= Multan Heavy Water Production Facility =

The Heavy Water Production Facility in Multan is a heavy water production site located in Multan, Punjab, Pakistan. The plant, owned by the Pakistan Atomic Energy Commission, has a nominal capacity of producing 13 MT of heavy water per year.

The federal Government of Pakistan has not published any reports about the facility but its existence is known through literary investigations.

==Historical background==

Planning of constructing a heavy water facility began in 1958 when Pakistan Atomic Energy Commission (PAEC) made a proposal to Pakistan Industrial Development Corporation (PIDC) for funding support– it was deferred due to Ministry of Finance (MoF) and PIDC had prioritizing the hydropower over nuclear power. Initially, this plant would use by-product from a nearby fertilizer plant and would produce 50 kg of heavy water per day. Eventually, the PAEC built the plant on its own and secured funding from the Pak Arab Fertilizer– a private sector limited company. This plant was to be used for energy production using nuclear power in addition to understand more advanced science involving the properties of water.

The Deuterium oxide (or heavy water) is important for plutonium production since it is often used moderator in reactor that uses natural uranium. The heavy water molecule consists of one oxygen atom and two deuterium atoms– an isotope of hydrogen having an extra neutron in its nucleus. Though it occurs naturally, but it extremely rare, accounting only one in three thousand water molecules. The heavy water allows natural uranium to be used in reactor cores as opposed to enriched uranium which is expensive, time consuming and difficult to do. However, the isotope separation of water requires large facilities, finances, and technical support.

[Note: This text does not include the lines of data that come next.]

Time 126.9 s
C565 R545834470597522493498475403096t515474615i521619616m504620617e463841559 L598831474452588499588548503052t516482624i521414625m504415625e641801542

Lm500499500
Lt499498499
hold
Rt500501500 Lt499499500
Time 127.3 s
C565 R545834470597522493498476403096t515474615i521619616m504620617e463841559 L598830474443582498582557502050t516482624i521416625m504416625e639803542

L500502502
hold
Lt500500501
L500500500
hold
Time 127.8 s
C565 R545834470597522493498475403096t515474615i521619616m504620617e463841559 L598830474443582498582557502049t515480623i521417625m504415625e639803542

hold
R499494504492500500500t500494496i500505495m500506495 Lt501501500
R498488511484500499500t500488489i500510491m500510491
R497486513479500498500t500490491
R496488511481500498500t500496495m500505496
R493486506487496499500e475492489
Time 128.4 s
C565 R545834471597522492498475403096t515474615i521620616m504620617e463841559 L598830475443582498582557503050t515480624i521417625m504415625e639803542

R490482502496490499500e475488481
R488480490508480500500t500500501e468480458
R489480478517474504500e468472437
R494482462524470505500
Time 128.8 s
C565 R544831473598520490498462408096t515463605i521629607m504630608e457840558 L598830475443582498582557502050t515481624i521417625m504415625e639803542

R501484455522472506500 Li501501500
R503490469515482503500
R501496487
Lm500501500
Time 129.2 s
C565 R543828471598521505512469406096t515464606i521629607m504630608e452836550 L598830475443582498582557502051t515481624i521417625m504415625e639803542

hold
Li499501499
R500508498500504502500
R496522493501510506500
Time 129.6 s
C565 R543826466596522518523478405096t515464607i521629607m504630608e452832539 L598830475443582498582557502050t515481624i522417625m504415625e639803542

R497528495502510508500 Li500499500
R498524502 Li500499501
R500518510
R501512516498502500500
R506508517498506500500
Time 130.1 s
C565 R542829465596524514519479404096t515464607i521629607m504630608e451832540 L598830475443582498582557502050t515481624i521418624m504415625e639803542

The PAEC discussed the plant with Germany, France, and Canada with proposing this facility under regular IAEA inspection– all had ejected from the proposal in 1974. Eventually, Belgium was a more willing partner that helped Pakistan constructing the plant but this facility cannot produce the heavy water requires to produce the weapon-grade plutonium and it is only used for its original mission envisioned in 1958. The Multan Heavy Water Production Facility is not subject to IAEA inspection but its secure operations and security is professed by the Government of Pakistan through its federal oversight agencies.

== Fertilizer plant ==

Inside the Multan Heavy Water Production Facility, the Pak Arab Fertilizer (pvt) Ltd. operates a fertilizer factory with an annual output capacity of between 140,000 and 117,000 tons of ammonium nitrate, while a smaller fertilizer plant has an annual output capacity of 43,000 tons of urea.